Psychologists have long understood that social environments profoundly shape our behavior, sometimes for the better, often for the worse. But social influence is a two-way street—our environments are themselves products of our behavior. Under the Influence explains how to unlock the latent power of social context. It reveals how our environments encourage smoking, bullying, tax cheating, sexual predation, problem drinking, and wasteful energy use. We are building bigger houses, driving heavier cars, and engaging in a host of other activities that threaten the planet—mainly because that’s what friends and neighbors do.

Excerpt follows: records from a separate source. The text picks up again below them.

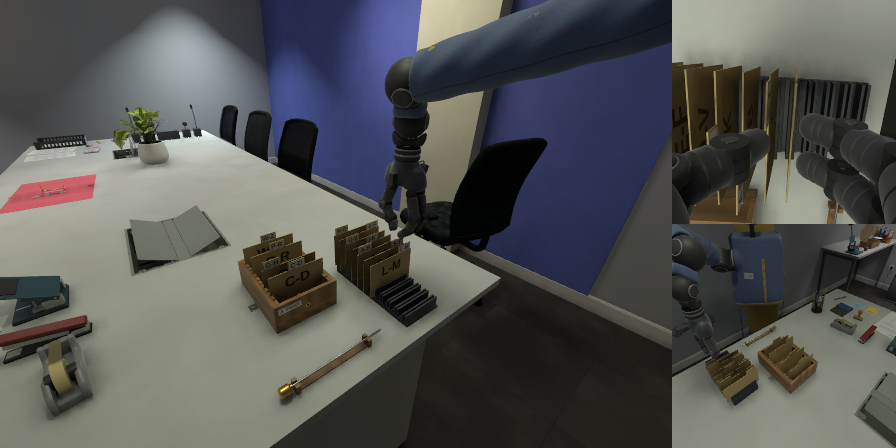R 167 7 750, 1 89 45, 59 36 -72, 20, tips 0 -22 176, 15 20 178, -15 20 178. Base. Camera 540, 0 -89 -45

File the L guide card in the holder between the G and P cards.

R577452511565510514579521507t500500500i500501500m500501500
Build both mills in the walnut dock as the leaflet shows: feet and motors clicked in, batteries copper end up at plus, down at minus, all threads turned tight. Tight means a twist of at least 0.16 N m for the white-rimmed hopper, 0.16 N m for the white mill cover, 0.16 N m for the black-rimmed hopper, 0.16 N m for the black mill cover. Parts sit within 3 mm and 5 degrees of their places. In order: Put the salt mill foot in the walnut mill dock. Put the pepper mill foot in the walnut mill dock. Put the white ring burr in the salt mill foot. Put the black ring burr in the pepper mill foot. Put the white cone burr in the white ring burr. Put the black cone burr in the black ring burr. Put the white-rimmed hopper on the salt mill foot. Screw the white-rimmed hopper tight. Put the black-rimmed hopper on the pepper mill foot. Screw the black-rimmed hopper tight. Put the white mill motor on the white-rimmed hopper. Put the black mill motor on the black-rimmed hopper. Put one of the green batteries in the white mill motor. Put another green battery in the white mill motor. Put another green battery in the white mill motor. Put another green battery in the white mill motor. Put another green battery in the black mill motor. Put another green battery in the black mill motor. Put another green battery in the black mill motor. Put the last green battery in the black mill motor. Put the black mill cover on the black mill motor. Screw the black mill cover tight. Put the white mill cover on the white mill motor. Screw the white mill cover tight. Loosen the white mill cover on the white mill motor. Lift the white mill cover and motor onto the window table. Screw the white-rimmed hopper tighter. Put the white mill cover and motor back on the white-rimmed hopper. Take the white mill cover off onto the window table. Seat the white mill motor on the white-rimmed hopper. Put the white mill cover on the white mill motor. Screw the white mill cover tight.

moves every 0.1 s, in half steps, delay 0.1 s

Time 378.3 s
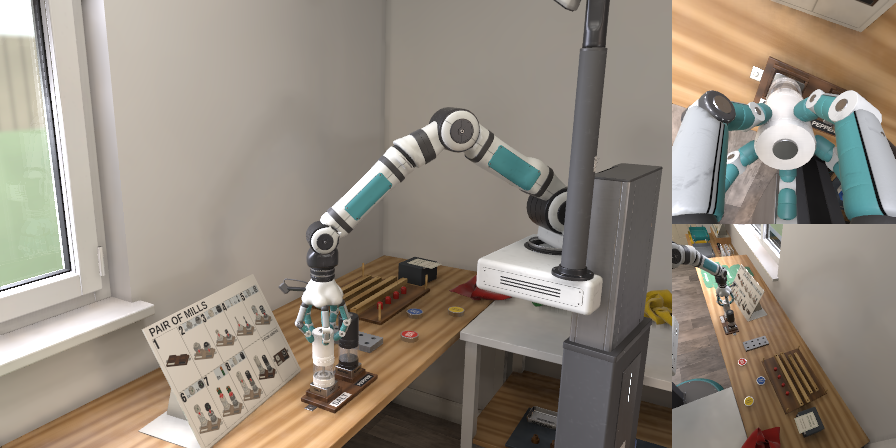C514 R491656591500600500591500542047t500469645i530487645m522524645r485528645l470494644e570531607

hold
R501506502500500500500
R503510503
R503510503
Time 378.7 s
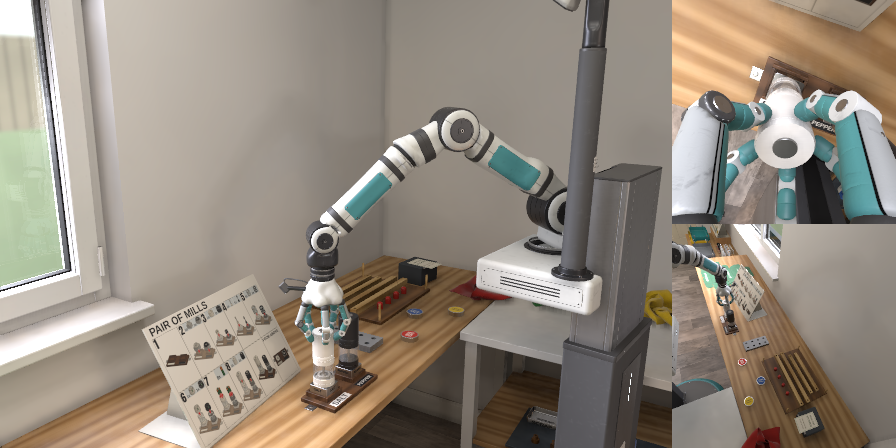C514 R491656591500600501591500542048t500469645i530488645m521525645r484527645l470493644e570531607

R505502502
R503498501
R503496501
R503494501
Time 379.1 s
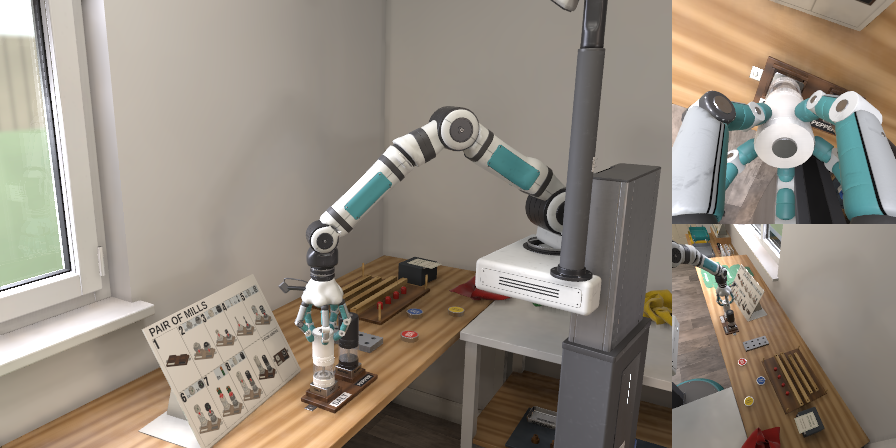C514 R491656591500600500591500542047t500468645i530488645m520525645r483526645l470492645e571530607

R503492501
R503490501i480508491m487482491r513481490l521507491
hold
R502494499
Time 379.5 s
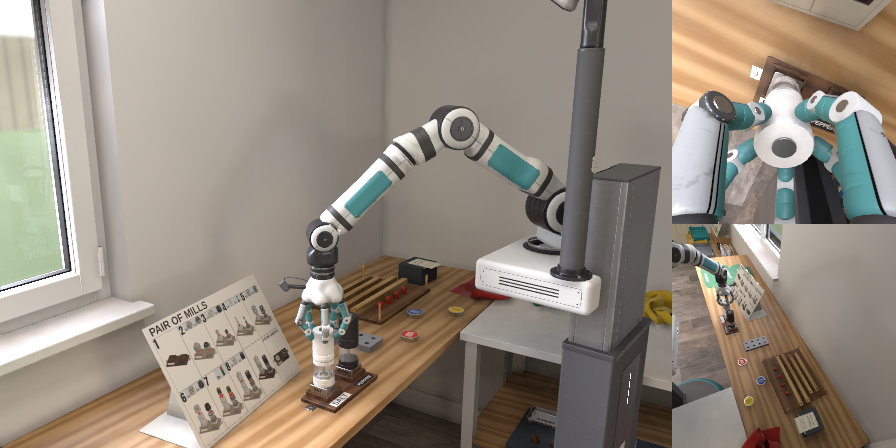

In the wake of the hottest years on record, only robust measures to curb greenhouse gases promise relief from more frequent and intense storms, droughts, flooding, wildfires, and famines. Robert Frank describes how the strongest predictor of our willingness to support climate-friendly policies, install solar panels, or buy an electric car is the number of people we know who have already done so. In the face of stakes that could not be higher, the book explains how we could redirect trillions of dollars annually in support of carbon-free energy sources, all without requiring painful sacrifices from anyone.
Most of us would agree that we need to take responsibility for our own choices, but with more supportive social environments, each of us is more likely to make choices that benefit everyone. Under the Influence shows how.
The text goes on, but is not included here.